Boas notícias. Notícias que me animam e, julgo, animarão quem se bate por novos horizontes. Mas será prudente enfatizar isto: a resistência, a resistência séria, começa realmente agora. Antes que se cantem vitórias e nos regozijemos por um qualquer renascimento esquerdista, os tempos aconselham prudência e uma crítica mais agressiva.
Basta ler esta peça da Reuters para percebê-lo. "Gregos furiosos rejeitam o resgate (sic) e arriscam saída do euro". Uma declaração política sucinta e demonstrativa da guerra de fricção que será movida, com ou sem quartel, a este renascimento ainda frágil. De acordo com a narrativa nascente, esses gregos furiosos (e irracionais, portanto) não acorreram às urnas para definir o rumo da República Helénica nos próximos meses ou anos. Não. Esses loucos furiosos acorreram a um plebiscito à "ajuda" da tríade FMI-CE-BCE, mostraram não ter maturidade para compreender a gravidade de uma recusa do pensamento único corporizado pela Nova Democracia do espantoso Samaras e pelo risível PASOK; a moeda única foi depauperada por cada voto na SYRIZA, no KKE (que continuará a ser o opóbrio de sempre) e em todos esses perigosos esquerdistas - o Tratado Fiscal, que ilegaliza o Estado keynesiano, pressentirão os verdugos da Europa austeritária, ainda não palmilhou o caminho da imanência austeritária; ainda podemos resistir-lhe.
Esta será a narrativa. Vejam o que escreverá o Expresso. Vejam o que escreverão os inenarráveis (mas sempre circunspectos e isentos, afirma-se) FT e Economist. Hollande já estará a ser pressionado no sentido de refrear o ímpeto soberanista, dado que a eurocracia não gosta de incerteza ou flexibilidade quando se vê afectada por elas; terá de ser responsável, porque o Eliseu deve ser ocupado por um cidadão responsável, capaz de cumprir o papel de correia transmissora do ordoliberalismo.
O impasse na formação de um governo grego, com as consequências dramáticas que advirão daí, será imputado à SYRIZA e a Tsipras, apesar de defender um projecto europeísta e ser, actualmente, a única força política grega com imaginação para apresentar alternativas. Mas será essa a táctica: Tsipras é um jovem inexperiente e a SYRIZA, com o costumeiro utopismo paroquial da "extrema-esquerda", servirá apenas como força de bloqueio das gentes responsáveis, das redes clientelares que conhecem bem a Goldman Sachs, a Siemens e os paraísos fiscais para onde o capital da indústria naval tem ido apanhar sol (ou bruma, no caso do Luxemburgo e de Zurique). Quando Venizelos defende um "governo de salvação nacional", aludindo à responsabilidade dos partidos com expressão parlamentar, procura recentrar a questão do euro e encostar a SYRIZA à parede. Falhará, mas o risco continuará ali, latente.
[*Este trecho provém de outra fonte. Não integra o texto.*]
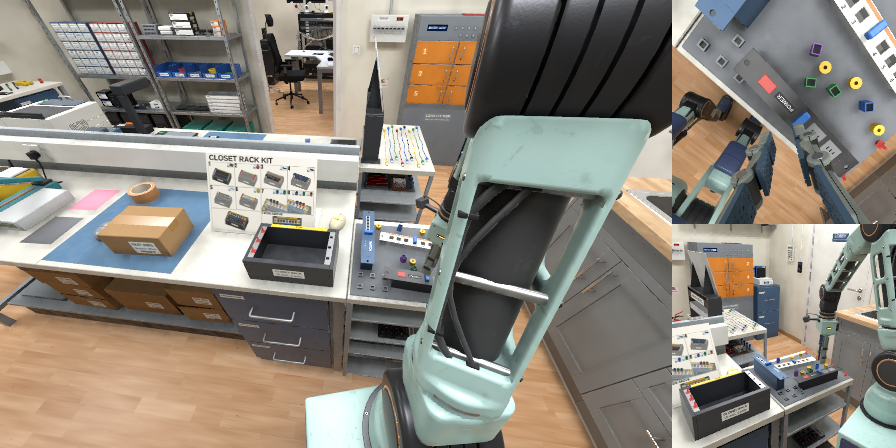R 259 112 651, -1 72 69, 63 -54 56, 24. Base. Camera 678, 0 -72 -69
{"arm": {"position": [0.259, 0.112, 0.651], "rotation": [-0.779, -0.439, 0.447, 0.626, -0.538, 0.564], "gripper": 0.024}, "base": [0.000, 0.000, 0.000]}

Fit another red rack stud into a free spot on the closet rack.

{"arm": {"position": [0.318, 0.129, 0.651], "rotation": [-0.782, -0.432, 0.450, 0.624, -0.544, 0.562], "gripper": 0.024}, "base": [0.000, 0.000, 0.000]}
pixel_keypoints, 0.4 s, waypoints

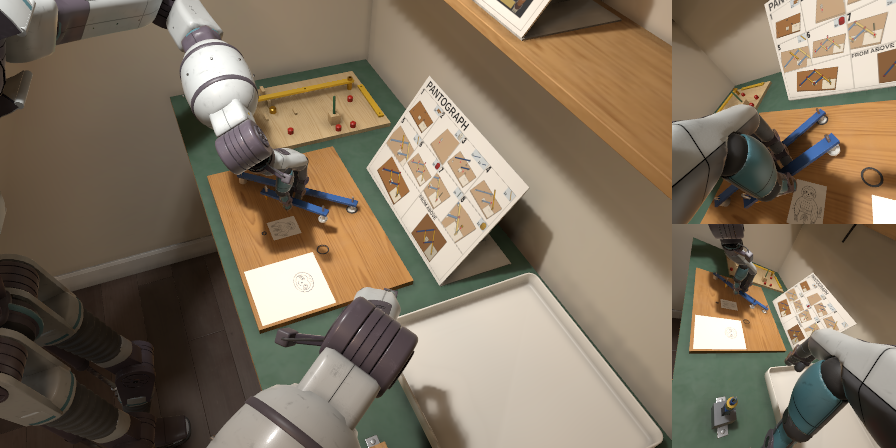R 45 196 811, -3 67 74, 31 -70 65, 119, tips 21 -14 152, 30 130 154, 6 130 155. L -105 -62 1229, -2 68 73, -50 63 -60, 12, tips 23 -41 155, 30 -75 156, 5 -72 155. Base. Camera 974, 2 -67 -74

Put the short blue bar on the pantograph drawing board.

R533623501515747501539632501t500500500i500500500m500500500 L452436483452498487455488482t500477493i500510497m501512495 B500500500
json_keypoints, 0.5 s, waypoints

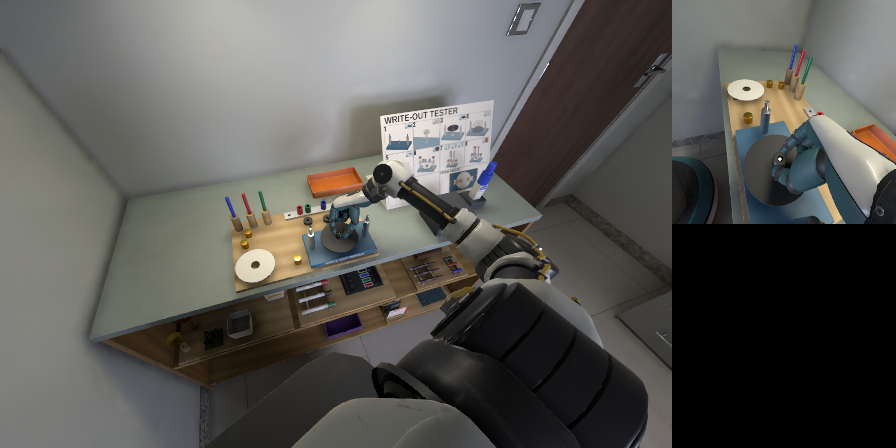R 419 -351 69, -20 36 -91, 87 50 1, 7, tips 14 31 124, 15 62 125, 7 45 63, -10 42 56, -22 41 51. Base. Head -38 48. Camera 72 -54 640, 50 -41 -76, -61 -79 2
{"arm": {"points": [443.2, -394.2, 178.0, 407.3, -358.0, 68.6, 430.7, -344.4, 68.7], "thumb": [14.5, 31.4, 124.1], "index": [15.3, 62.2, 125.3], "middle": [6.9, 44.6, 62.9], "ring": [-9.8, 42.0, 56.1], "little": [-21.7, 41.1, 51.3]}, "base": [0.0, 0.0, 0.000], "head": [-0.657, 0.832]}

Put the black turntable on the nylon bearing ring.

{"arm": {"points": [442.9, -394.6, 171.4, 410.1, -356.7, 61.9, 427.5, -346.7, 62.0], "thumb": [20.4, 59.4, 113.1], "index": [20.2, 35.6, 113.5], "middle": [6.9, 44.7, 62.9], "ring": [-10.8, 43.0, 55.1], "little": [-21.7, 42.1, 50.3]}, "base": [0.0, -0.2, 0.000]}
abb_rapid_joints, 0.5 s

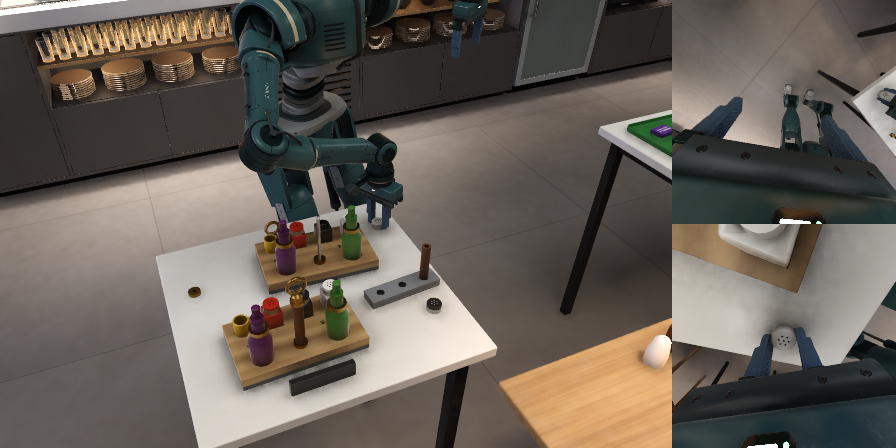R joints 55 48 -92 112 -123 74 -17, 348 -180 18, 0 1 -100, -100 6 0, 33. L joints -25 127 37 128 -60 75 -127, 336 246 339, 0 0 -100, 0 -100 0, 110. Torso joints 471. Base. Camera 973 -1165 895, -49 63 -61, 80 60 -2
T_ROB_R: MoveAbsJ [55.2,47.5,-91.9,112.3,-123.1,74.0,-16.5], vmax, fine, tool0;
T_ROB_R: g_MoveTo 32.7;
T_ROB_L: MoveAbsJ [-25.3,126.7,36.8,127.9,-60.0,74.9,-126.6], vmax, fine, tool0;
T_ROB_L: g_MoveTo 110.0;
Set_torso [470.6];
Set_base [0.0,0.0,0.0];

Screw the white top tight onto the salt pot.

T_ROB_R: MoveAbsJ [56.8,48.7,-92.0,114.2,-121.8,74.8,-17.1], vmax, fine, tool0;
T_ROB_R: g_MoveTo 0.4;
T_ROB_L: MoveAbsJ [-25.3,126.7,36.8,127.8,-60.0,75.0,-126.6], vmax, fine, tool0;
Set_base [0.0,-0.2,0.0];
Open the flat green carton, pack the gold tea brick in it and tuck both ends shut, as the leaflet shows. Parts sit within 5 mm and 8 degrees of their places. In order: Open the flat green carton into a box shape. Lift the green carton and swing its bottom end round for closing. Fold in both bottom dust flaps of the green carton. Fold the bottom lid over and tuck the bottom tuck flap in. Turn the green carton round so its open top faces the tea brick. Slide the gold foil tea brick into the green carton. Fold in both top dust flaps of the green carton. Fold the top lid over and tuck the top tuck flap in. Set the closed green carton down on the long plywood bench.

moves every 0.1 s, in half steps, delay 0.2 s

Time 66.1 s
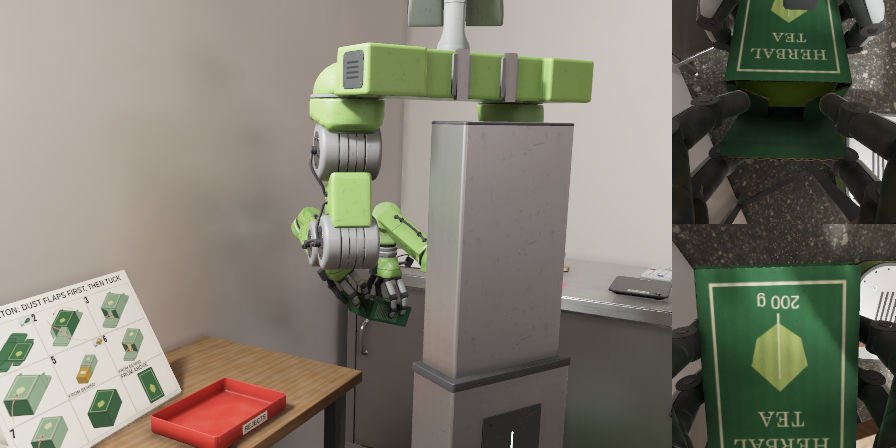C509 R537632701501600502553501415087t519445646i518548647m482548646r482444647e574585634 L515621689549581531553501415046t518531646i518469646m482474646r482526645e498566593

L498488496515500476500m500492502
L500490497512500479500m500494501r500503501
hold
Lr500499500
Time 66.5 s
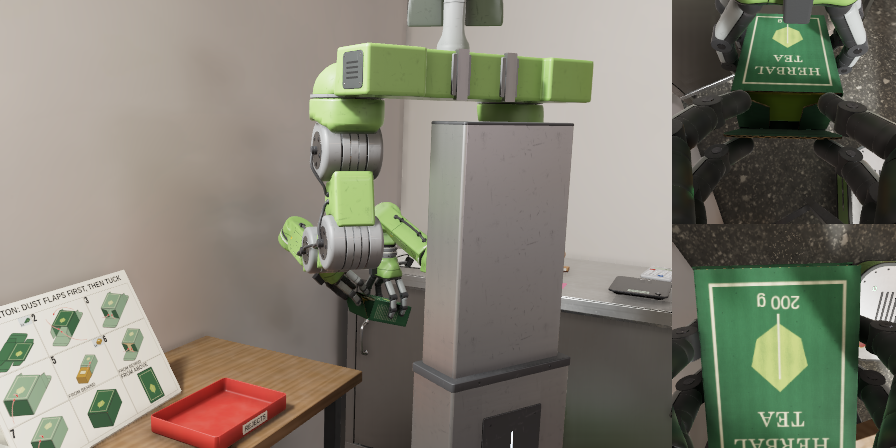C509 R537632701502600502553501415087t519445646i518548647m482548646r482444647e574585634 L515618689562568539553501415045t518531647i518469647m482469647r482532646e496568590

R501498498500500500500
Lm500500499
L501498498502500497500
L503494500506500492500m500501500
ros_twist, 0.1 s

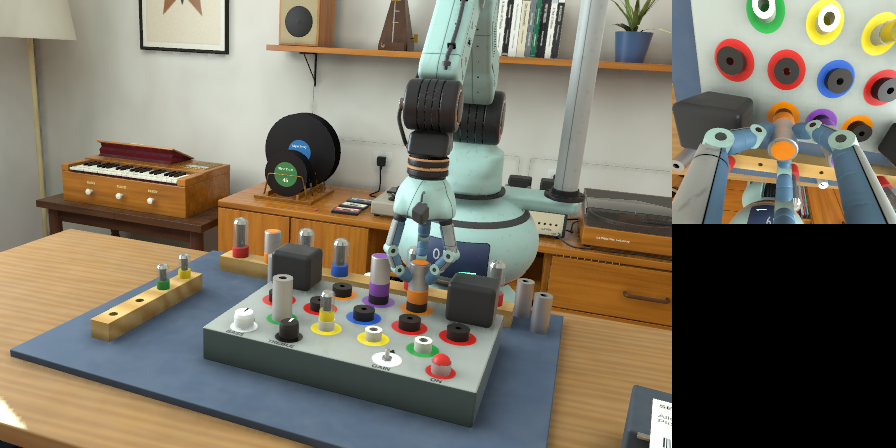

Os yields das obrigações francesas subirão exponencialmente e Hollande - com a equipa que escolher (e essa é uma questão em aberto que não é dispensável ou de somenos importância) - será obrigado a enfrentar Merkel, Schäuble, Draghi, Barroso e Rehn, se, depois de todas as rondas negociais e telefonemas (pode ser que Mélenchon e a Frente de Esquerda venham a ter influência, algo que me suscita muitas dúvidas), continuar a considerar a austeridade light um caminho melhor que a austeridade brutal. E, acreditamos, a inclusão de cláusulas tendentes ao investimento fará o projecto repressivo do neoliberalismo tardio cair por terra. Porque é mais frágil do que nos querem fazer crer; é por isso que precisa de reprimir e dividir, de inventar e reforçar um Estado liberal-paternalista onde as paranóias securitárias criam novos mercados no sector farmacêutico e carceral.
Entretanto, a ascensão do Chrysi Aygi e da Front Nationale devia ser um motivo de reflexão. Mas guardemos isso para outros carnavais.
Encarreguemo-nos de não tornar este Domingo um carnaval irreflectido e o começo de uma vitória pírrica. Aconselha-se prudência e um fôlego internacionalista.